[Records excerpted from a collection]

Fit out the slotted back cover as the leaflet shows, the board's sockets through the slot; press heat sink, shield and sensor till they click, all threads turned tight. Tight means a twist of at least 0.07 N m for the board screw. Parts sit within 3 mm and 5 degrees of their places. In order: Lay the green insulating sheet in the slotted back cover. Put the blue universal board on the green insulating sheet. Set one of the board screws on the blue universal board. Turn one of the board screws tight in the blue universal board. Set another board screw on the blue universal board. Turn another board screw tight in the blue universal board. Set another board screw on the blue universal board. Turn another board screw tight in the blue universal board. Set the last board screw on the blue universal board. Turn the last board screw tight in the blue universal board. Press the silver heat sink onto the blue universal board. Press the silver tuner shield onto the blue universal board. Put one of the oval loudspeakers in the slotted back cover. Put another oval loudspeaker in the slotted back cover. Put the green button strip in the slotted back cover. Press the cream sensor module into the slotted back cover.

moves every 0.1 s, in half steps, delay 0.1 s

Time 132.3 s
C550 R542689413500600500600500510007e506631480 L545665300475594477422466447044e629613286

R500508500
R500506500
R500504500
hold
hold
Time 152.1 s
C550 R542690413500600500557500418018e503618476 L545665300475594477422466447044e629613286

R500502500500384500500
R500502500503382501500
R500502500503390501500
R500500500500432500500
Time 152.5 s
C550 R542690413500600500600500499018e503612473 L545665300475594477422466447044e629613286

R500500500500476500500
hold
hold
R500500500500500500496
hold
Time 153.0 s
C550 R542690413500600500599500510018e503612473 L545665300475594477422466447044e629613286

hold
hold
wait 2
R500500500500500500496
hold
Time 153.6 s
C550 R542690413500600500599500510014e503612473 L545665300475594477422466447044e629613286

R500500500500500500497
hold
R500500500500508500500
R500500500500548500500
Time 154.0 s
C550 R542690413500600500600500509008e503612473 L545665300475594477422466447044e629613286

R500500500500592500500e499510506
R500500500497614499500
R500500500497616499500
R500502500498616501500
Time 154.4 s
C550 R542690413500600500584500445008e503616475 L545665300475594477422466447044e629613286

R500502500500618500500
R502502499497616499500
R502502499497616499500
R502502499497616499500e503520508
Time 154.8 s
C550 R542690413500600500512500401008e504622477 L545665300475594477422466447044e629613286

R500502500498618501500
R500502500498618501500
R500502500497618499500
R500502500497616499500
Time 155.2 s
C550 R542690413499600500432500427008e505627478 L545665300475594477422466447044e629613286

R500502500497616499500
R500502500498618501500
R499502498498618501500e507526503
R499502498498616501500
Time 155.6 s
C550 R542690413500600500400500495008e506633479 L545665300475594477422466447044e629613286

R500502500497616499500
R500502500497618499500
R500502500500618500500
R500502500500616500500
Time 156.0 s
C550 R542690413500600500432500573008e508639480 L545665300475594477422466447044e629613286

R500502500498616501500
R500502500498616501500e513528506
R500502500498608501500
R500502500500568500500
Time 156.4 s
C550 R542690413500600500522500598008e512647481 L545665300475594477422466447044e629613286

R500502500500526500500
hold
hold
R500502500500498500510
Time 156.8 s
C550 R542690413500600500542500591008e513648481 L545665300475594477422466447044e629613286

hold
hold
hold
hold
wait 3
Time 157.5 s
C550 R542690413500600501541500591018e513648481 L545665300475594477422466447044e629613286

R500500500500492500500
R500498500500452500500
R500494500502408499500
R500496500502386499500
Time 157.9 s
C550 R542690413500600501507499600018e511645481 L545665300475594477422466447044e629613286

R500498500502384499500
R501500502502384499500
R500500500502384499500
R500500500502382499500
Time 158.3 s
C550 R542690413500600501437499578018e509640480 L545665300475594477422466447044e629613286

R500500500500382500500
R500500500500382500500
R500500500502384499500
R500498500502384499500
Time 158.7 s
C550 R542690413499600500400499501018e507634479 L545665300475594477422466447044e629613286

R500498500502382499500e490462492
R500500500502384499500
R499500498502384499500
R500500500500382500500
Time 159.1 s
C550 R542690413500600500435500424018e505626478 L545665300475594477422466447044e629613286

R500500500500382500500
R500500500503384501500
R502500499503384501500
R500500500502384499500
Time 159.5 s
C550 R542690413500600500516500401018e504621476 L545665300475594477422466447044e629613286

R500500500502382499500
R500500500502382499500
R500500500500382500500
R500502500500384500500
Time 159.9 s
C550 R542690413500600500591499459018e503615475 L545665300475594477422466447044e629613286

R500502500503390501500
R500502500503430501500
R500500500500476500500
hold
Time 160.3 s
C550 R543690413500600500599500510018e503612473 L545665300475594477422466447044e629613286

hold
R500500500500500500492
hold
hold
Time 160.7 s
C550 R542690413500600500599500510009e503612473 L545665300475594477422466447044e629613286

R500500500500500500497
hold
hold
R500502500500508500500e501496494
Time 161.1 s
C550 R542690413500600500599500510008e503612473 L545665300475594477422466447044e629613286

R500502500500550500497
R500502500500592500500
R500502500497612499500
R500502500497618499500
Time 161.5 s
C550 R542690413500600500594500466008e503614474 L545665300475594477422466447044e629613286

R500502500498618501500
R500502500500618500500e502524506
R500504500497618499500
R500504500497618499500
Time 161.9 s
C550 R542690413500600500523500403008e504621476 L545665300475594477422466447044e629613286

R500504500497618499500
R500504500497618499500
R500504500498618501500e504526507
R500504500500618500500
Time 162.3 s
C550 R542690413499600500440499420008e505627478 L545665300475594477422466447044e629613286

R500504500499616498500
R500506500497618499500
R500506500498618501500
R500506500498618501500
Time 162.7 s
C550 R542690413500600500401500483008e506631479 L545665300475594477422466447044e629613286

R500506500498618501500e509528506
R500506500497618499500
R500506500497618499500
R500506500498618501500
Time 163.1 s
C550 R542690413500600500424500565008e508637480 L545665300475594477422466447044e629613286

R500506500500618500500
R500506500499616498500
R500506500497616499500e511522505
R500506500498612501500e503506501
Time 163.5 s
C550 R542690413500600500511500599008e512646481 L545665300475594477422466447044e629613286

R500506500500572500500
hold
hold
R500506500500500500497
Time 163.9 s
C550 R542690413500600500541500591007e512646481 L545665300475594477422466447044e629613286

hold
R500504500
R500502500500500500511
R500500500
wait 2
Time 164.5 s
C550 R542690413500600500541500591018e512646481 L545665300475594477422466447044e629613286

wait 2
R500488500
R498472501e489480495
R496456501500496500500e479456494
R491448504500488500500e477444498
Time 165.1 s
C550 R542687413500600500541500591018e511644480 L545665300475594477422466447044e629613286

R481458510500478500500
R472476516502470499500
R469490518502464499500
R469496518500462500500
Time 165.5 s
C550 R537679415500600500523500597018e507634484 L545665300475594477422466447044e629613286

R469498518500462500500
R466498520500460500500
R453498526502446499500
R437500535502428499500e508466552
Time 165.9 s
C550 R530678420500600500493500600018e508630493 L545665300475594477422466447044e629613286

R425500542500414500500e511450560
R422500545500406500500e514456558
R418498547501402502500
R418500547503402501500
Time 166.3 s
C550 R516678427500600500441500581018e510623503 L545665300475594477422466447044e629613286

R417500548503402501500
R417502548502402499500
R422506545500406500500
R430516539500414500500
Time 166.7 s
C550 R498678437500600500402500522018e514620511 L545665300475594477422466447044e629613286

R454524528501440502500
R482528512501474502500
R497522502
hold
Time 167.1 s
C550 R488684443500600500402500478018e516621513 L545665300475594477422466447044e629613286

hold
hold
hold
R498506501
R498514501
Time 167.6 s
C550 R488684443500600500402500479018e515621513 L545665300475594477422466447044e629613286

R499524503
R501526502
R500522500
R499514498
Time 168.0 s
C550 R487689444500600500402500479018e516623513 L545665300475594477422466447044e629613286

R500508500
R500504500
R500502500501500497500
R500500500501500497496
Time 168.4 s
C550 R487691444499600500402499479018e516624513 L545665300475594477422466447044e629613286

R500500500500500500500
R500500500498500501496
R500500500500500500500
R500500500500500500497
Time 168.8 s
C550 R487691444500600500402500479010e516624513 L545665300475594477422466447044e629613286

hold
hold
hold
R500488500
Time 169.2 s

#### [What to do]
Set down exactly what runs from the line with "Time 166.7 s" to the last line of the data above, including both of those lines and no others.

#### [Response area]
Time 166.7 s
C550 R498678437500600500402500522018e514620511 L545665300475594477422466447044e629613286

R454524528501440502500
R482528512501474502500
R497522502
hold
Time 167.1 s
C550 R488684443500600500402500478018e516621513 L545665300475594477422466447044e629613286

hold
hold
hold
R498506501
R498514501
Time 167.6 s
C550 R488684443500600500402500479018e515621513 L545665300475594477422466447044e629613286

R499524503
R501526502
R500522500
R499514498
Time 168.0 s
C550 R487689444500600500402500479018e516623513 L545665300475594477422466447044e629613286

R500508500
R500504500
R500502500501500497500
R500500500501500497496
Time 168.4 s
C550 R487691444499600500402499479018e516624513 L545665300475594477422466447044e629613286

R500500500500500500500
R500500500498500501496
R500500500500500500500
R500500500500500500497
Time 168.8 s
C550 R487691444500600500402500479010e516624513 L545665300475594477422466447044e629613286

hold
hold
hold
R500488500
Time 169.2 s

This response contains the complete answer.